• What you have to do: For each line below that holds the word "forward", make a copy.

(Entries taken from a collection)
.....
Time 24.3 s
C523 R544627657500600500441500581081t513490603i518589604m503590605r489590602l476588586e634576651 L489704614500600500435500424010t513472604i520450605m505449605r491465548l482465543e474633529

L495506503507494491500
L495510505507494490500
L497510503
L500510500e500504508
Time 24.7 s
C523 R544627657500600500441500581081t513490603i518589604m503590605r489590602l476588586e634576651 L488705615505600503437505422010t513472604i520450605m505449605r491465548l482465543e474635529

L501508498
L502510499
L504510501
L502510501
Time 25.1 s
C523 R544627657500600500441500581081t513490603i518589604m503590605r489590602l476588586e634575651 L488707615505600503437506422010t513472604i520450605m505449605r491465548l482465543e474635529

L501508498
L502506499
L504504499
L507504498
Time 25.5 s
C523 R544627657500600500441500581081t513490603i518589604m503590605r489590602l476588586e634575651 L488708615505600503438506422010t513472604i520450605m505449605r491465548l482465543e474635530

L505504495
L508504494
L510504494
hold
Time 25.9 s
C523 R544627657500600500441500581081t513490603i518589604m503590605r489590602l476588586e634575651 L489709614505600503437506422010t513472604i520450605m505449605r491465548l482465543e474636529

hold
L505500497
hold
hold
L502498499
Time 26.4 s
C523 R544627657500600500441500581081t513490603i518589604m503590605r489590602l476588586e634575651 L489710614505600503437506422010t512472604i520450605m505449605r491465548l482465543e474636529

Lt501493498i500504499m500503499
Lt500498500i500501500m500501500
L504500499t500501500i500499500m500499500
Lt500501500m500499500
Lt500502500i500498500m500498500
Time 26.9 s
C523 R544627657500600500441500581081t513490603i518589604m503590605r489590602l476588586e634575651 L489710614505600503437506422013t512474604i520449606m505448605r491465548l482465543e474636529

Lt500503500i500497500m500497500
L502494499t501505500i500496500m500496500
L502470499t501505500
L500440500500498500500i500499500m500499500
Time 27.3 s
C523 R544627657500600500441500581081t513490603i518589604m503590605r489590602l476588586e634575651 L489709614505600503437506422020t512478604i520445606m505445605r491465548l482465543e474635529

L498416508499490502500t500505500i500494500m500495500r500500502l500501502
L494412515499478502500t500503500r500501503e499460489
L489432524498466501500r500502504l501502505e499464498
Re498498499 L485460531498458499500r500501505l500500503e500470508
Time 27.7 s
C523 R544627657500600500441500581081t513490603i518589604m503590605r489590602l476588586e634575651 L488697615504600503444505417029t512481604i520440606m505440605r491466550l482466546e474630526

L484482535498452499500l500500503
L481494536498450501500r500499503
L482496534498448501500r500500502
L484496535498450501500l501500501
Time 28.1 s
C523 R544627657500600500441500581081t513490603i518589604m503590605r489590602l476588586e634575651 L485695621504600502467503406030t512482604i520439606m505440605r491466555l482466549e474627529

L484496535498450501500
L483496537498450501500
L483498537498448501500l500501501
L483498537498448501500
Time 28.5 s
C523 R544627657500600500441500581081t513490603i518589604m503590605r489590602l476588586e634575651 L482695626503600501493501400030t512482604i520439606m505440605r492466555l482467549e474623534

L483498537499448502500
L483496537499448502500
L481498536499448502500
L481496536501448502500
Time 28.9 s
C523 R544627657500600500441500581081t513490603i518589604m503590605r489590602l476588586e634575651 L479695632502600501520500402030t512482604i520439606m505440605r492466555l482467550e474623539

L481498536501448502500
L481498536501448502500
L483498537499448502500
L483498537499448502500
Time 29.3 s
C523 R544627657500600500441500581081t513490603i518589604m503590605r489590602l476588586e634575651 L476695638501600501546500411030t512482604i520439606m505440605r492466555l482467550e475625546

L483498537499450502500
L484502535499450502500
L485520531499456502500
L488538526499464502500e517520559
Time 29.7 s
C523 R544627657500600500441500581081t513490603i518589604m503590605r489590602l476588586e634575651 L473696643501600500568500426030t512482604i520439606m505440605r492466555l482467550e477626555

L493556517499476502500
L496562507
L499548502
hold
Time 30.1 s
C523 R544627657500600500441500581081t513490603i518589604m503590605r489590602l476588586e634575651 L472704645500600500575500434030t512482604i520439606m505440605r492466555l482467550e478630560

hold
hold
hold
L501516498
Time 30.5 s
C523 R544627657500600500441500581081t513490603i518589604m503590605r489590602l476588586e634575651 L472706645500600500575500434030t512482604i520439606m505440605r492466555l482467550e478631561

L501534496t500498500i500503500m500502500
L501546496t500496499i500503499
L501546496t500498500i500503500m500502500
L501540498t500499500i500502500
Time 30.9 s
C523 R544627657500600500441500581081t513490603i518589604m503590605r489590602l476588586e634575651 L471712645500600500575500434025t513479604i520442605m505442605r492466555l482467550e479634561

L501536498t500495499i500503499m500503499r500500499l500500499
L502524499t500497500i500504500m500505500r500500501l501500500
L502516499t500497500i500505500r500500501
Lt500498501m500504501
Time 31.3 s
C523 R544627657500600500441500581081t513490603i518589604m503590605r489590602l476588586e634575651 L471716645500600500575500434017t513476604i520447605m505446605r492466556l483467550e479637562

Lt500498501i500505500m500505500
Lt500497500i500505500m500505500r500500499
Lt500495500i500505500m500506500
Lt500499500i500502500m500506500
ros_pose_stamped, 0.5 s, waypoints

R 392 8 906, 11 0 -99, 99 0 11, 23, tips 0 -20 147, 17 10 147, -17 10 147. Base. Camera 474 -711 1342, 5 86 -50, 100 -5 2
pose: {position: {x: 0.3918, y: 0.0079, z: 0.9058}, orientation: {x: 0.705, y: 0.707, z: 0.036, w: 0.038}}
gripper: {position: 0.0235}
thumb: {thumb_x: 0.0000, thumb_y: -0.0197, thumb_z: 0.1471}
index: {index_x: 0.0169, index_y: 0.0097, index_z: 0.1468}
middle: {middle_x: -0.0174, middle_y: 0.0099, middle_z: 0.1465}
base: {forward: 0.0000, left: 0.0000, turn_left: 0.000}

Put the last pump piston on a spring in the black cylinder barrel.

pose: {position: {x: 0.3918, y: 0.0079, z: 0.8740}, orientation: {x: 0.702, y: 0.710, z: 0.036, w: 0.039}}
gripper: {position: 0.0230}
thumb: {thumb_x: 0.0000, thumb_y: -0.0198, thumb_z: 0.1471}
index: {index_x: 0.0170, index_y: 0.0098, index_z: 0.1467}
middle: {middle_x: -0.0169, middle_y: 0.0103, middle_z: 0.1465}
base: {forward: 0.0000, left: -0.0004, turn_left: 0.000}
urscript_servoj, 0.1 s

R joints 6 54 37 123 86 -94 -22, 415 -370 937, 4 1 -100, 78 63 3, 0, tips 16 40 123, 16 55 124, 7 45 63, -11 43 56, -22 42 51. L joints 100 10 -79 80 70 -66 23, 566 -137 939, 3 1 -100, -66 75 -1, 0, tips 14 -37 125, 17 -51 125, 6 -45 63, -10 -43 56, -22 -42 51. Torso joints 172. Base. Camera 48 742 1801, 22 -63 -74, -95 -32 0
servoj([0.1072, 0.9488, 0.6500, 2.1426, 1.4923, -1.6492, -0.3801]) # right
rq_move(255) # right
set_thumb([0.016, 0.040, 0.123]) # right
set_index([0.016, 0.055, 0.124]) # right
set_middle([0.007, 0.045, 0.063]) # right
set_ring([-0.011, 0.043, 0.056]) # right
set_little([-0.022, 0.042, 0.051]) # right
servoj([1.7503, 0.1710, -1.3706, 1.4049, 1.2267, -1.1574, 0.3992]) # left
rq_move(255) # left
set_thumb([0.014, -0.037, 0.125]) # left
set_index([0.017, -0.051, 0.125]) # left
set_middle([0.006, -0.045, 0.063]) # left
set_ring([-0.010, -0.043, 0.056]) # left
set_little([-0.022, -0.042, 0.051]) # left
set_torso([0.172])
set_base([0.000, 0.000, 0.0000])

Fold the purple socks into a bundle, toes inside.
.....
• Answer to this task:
base: {forward: 0.0000, left: 0.0000, turn_left: 0.000}
base: {forward: 0.0000, left: -0.0004, turn_left: 0.000}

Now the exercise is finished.